CS274: Computer Architecture - Pipelining: Data and Control Hazards

Activity Goals

The goals of this activity are:
  1. To identify the three types of pipeline hazards
  2. To identify and mitigate the hazards present in the MIPS pipelined architecture

Supplemental Reading

Feel free to visit these resources for supplemental background reading material.

The Activity

Directions

Consider the activity models and answer the questions provided. First reflect on these questions on your own briefly, before discussing and comparing your thoughts with your group. Appoint one member of your group to discuss your findings with the class, and the rest of the group should help that member prepare their response. Answer each question individually from the activity, and compare with your group to prepare for our whole-class discussion. After class, think about the questions in the reflective prompt and respond to those individually in your notebook. Report out on areas of disagreement or items for which you and your group identified alternative approaches. Write down and report out questions you encountered along the way for group discussion.

Model 1: Pipeline Hazards

Structural Hazards: not enough hardware to execute each pipeline stage independently
Control Hazards: Need to execute an instruction to determine the location or control of the next instruction
Data Hazards: An instruction needs to read data being calculated by a prior instruction

Questions

  1. Where, if anywhere, do each of these hazards exist in the MIPS architecture?
  2. What are some strategies to mitigate each of these hazards?

Model 2: Control Hazards

Timeline diagram showing a stall while the branch instruction is resolved in order to determine the next instruction to execute.
Predicting branch not taken, and then bubbling the isntruction before it finishes upon determining that the branch should be taken.

Questions

  1. Notice that if a branch occurs, we must stall one cycle until the ALU stage so that we can compare the registers and determine if a branch should be taken or not. Here, the branch is taken. If the branch was not taken, what could we have done during that stalled time instead?
  2. How might we cancel an instruction already in progress? Do we have time to do this before it writes to any registers or memory? If so, how many cycles do we have, and is this enough time to resolve a branch?
  3. Is it better to predict that a branch is taken or not taken, and why?
  4. Could the compiler help to avoid these stalls by changing the order of execution? What do you think a "branch delay slot" is?

Model 3: Data Hazards

Timeline showing a two cycle data hazard on writeback.
Forwarding the register value prior to writeback for use in subsequent instructions without a stall.

Questions

  1. Notice the and and or instructions will receive stale data because the register writeback from the prior instruction hasn't completed by the time they decode. At what point is this data actually available, and how might it be used to override the register decode values?
  2. What would happen if two consecutive instructions write to the same register, and the next instruction reads that register? Which pipeline stage forward should take priority and why?
  3. Will this work for a load instruction? Why or why not?
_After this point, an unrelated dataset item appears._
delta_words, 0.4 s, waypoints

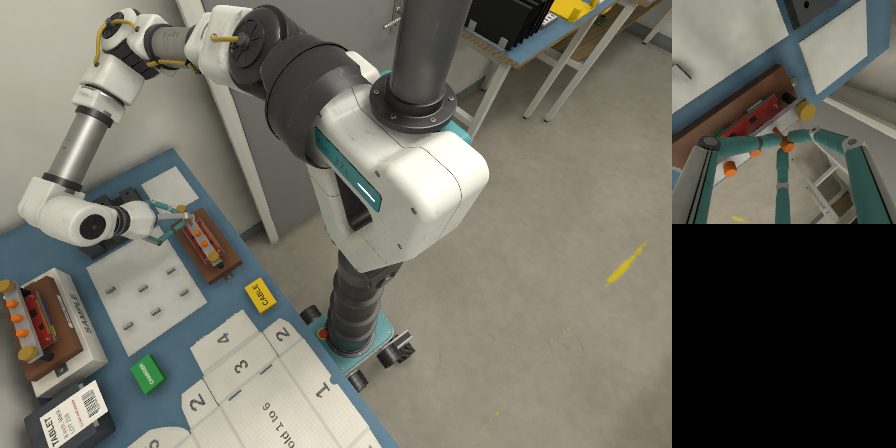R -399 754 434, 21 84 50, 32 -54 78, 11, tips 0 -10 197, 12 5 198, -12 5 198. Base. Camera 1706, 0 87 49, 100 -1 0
Hint - when is that value available, and from what stage can it be forwarded?
  4. Modify our strategy to allow forwards from load instructions using a stall cycle.

Model 4: Forwarding Detection

Forwarding Detection
Forwarding Control
Pipelined Datapath and Control with Forwarding

Questions

  1. Why is the else if critical here to ensure that an EX/MEM forwarding hazard doesn't also exist when checking for a MEM/WB forwarding hazard?

Model 5: Hazard Detection for Load (Control Hazard) and Branch (Data Hazard) Stalls

Example load hazard requiring a stall followed by a forward from the writeback stage
Pipelined Datapath and Control with Hazard Detection

Questions

  1. How does this unit work in tandem with the forwarding unit for load data hazards?
  2. How does this approach ensure we do not skip the currently executing instruction (but instead re-issue it with a no-op feeding into the execute stage)?

Model 6: MIPS Pipeline Performance

25% load instructions, 10% of which result in hazards
50% R-type instructions, 20% of which require forwarding
25% branch instructions, 50% of which are taken

Questions

  1. How many penalty cycles result from stalling the pipeline, on average, per instruction?

Submission

I encourage you to submit your answers to the questions (and ask your own questions!) using the Class Activity Questions discussion board. You may also respond to questions or comments made by others, or ask follow-up questions there. Answer any reflective prompt questions in the Reflective Journal section of your OneNote Classroom personal section. You can find the link to the class notebook on the syllabus.